ORPO, on the other hand, integrates preference alignment directly into the SFT phase in a single step. Its objective function leverages the odds ratio, offering a stable and effective approach to distinguish between preferred and non-preferred responses. This method can be applied effectively across various model sizes and demonstrates superior performance.

Preference Learning Dataset Construction:

Due to the substantial time and resources required for manual data labeling, we employ the previously developed GestaltMML and PLIP models to build a dataset based on preference learning.

In each instance within the GMDB or PanNuke database, GestaltMML or PLIP produces a ranked list of potential labels (either disease names or tissue types). From this list, the top k labels (for example, k = 5, 10) are identified as preferred (“chosen”) outputs, indicative of probable diagnoses, while the bottom q labels (for example, q = 10, 50) are classified as non-preferred (“rejected”) outputs, suggesting fewer probable diagnoses. Generally, q is set larger than k to reflect that potential diagnoses are fewer than improbable ones. If the most probable prediction (Top-1 prediction) from GestaltMML or PLIP does not align with the actual prediction, it is substituted with the true prediction to ensure its presence at the top of the “chosen” outputs.

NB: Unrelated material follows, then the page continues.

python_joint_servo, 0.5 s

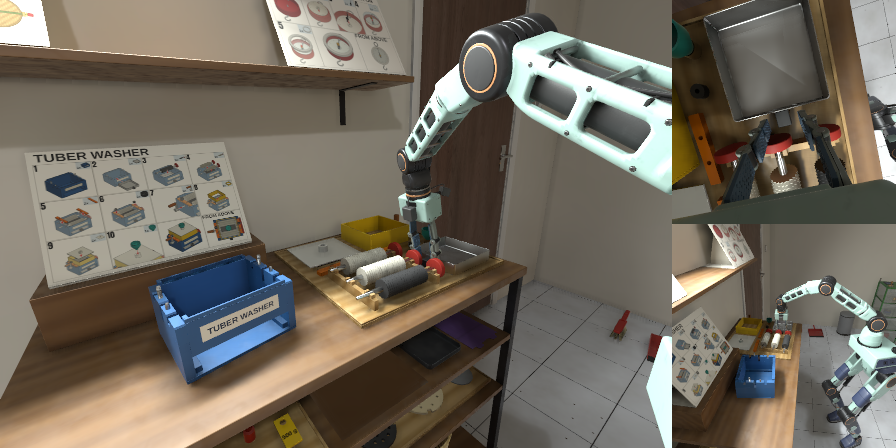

Thus, each case is structured into a pair of prompts: the input data sample is followed by the “chosen” and “rejected” labels, with the accurate prediction consistently presented first in the list. The sample of preference learning dataset are illustrated in Table S4.

Prompting Strategies for Inference:

To optimize MINT for rare disease prediction and tissue type classification, we implement a dual-phase prompt strategy to prevent model collapse and catastrophic forgetting. This approach allows the model to strengthen diagnostic accuracy while ensuring outputs that are clear and clinically useful.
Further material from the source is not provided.